KOTA BEKASI, dailyindonesia.co — Guna memastikan situasi keamanan dan ketertiban masyarakat senantiasa terjaga aman dan kondusif, jajaran Kepolisian Sektor Bekasi Barat menggelar operasi pengamanan gabungan berupa Razia Stasioner dan Patroli Bergerak pada dini hari Rabu, 3 Juni 2026. Kegiatan ini dilakukan sebagai langkah pencegahan dini untuk menekan potensi kejahatan jalanan, tawuran remaja, serta gangguan kamtibmas lainnya di wilayah hukumnya.
Kegiatan diawali dengan apel persiapan dan arahan pukul 00.00 WIB, yang dipimpin langsung oleh Perwira Pengendali, IPTU Sumarno. Sebanyak 9 personel diterjunkan dalam operasi yang berlangsung secara intensif hingga pukul 04.00 WIB.
Razia stasioner dilaksanakan dengan metode selektif dan terarah di sepanjang Jalan I Gusti Ngurah Rai, Kelurahan Bintara. Di lokasi tersebut, petugas melakukan pemeriksaan terhadap kendaraan maupun pengendara yang melintas.
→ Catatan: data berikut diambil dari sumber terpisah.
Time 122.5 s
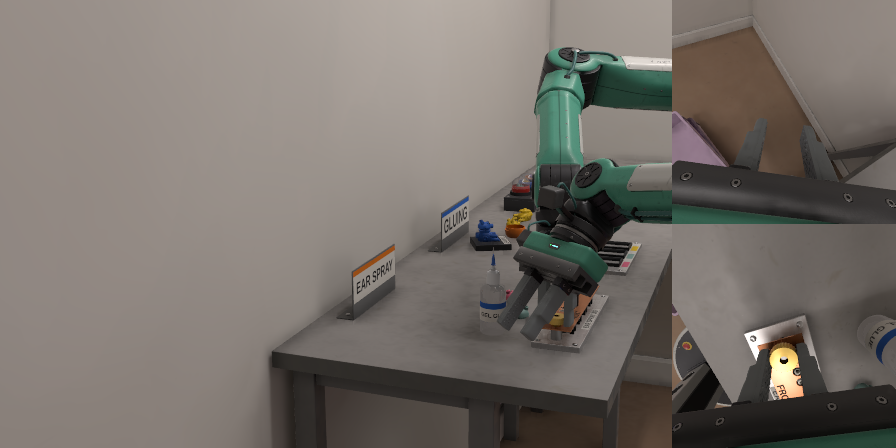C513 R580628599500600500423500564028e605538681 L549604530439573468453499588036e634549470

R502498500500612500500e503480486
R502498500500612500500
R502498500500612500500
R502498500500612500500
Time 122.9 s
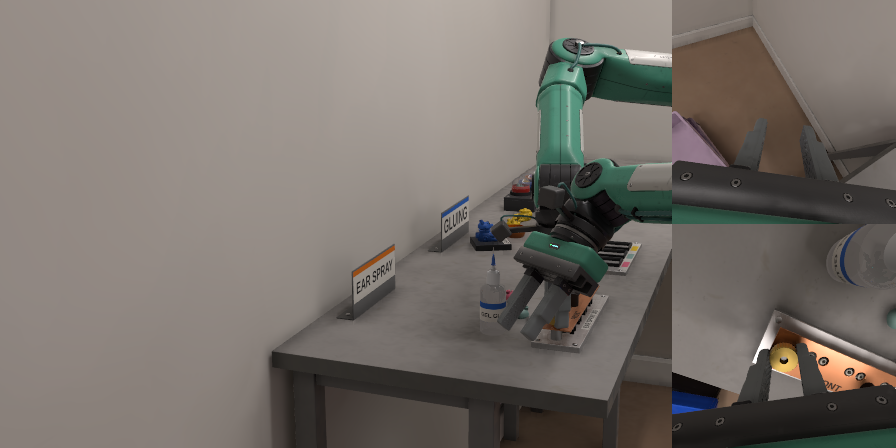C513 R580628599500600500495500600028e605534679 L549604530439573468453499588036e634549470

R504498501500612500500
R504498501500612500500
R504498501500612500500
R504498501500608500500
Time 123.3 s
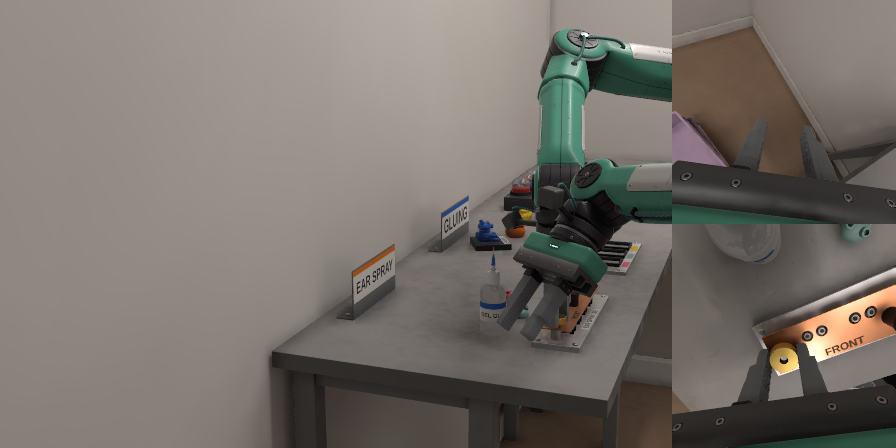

Sasaran utama adalah pencegahan peredaran senjata tajam, barang berbahaya, serta memutus akses gerak pelaku kejahatan agar tidak mengganggu keamanan dan ketenangan warga.
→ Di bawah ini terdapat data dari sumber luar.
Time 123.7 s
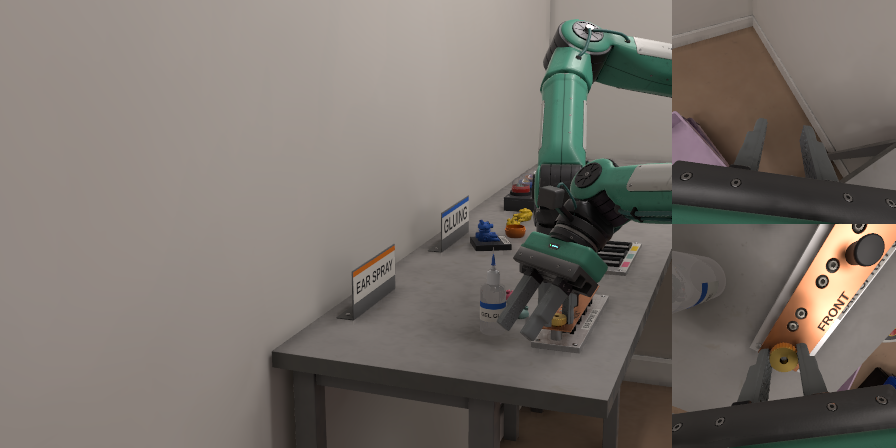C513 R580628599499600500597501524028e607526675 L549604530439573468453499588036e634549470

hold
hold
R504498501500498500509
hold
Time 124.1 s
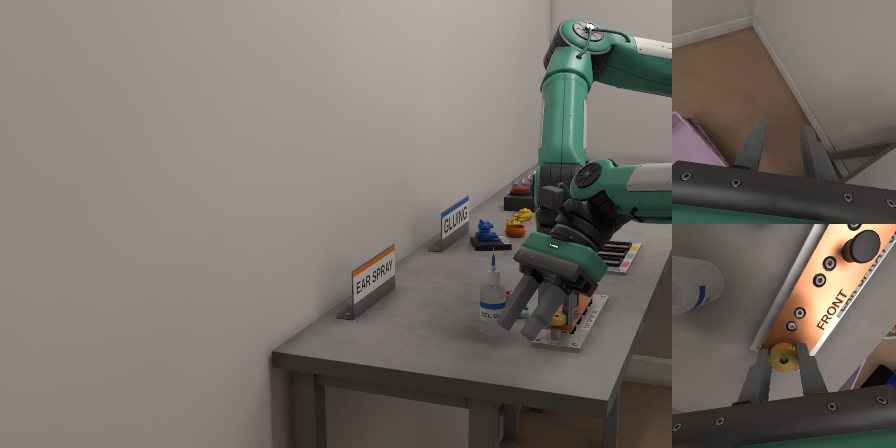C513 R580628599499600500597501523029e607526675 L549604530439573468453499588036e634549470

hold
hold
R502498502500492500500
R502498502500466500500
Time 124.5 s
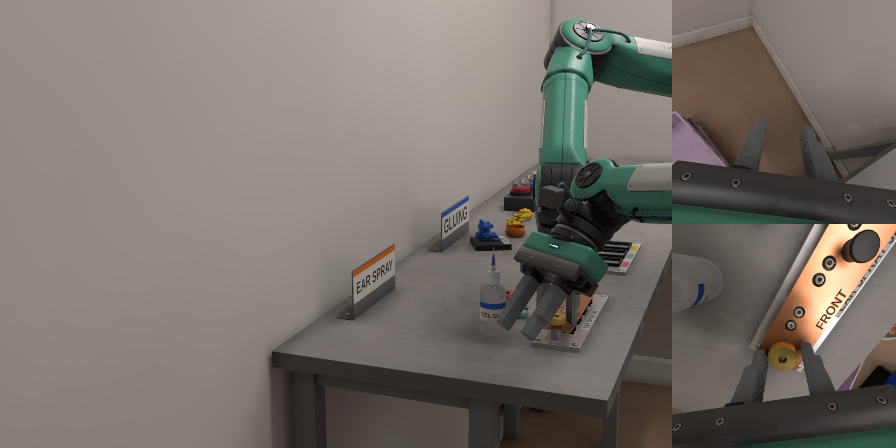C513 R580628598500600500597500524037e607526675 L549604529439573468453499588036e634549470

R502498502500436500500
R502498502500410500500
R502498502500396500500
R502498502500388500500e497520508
Setelah kegiatan pemeriksaan selesai, tim segera bergerak menyisir kawasan rawan dengan pendekatan yang humanis dan dialogis. Titik yang disasar meliputi lokasi yang kerap menjadi tempat berkumpulnya remaja maupun wilayah yang berpotensi gangguan, antara lain Jalan Bintara Raya, Jalan KH. Noer Ali Kalimalang, kawasan Kota Bintang, hingga sekitar Gerbang Tol Bintarajaya.
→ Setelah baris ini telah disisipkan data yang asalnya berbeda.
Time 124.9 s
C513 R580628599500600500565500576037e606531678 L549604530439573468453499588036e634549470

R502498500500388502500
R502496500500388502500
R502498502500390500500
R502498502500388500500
Selain memantau kondisi keamanan, petugas juga menyampaikan imbauan kamtibmas kepada warga dan kelompok pemuda yang masih beraktivitas. Masyarakat dihimbau untuk turut menjaga ketertiban lingkungan, menghindari perkelahian massal, serta tidak terlibat dalam tindakan yang melanggar hukum.
Pihak Kapolsek Bekasi Barat menegaskan bahwa kegiatan pengawasan dan penertiban seperti ini akan terus ditingkatkan secara rutin. Hal ini dilakukan sebagai bentuk kehadiran nyata kepolisian di tengah masyarakat, guna memberikan rasa aman dan nyaman, terutama pada jam-jam rawan terjadinya tindak kriminalitas.
Sepanjang pelaksanaan operasi, seluruh wilayah terpantau aman, tertib, dan tidak ditemukan gangguan keamanan yang berarti. Seluruh rangkaian kegiatan berjalan lancar dan berakhir sesuai jadwal.